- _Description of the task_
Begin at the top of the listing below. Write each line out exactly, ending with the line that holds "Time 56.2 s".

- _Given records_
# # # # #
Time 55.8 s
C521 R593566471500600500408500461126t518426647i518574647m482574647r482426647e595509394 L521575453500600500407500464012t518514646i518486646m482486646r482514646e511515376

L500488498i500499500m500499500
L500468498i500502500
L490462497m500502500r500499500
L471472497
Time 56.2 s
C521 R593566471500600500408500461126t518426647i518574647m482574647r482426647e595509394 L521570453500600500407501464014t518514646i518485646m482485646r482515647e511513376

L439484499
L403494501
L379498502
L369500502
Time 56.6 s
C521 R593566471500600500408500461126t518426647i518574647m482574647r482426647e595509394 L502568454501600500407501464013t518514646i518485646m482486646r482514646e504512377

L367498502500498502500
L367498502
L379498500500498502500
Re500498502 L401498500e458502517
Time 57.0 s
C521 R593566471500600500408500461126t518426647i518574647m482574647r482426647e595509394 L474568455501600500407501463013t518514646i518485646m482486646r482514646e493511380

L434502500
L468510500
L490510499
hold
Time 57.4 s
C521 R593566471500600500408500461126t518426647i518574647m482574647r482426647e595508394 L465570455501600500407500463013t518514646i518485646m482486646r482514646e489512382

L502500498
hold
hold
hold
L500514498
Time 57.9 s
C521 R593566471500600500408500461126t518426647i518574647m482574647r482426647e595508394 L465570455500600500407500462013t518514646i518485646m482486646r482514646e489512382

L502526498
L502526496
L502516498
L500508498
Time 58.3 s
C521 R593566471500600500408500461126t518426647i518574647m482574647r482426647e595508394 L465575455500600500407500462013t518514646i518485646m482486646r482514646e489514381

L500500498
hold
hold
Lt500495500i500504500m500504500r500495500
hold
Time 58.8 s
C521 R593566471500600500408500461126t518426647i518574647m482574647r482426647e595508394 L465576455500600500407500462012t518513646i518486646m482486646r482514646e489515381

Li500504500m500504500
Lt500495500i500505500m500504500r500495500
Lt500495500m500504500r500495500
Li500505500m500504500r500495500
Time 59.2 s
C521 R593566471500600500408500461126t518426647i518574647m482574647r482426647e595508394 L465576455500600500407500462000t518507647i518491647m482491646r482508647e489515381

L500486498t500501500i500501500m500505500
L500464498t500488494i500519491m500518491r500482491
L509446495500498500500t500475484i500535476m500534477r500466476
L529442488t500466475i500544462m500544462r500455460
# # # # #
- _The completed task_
Time 55.8 s
C521 R593566471500600500408500461126t518426647i518574647m482574647r482426647e595509394 L521575453500600500407500464012t518514646i518486646m482486646r482514646e511515376

L500488498i500499500m500499500
L500468498i500502500
L490462497m500502500r500499500
L471472497
Time 56.2 s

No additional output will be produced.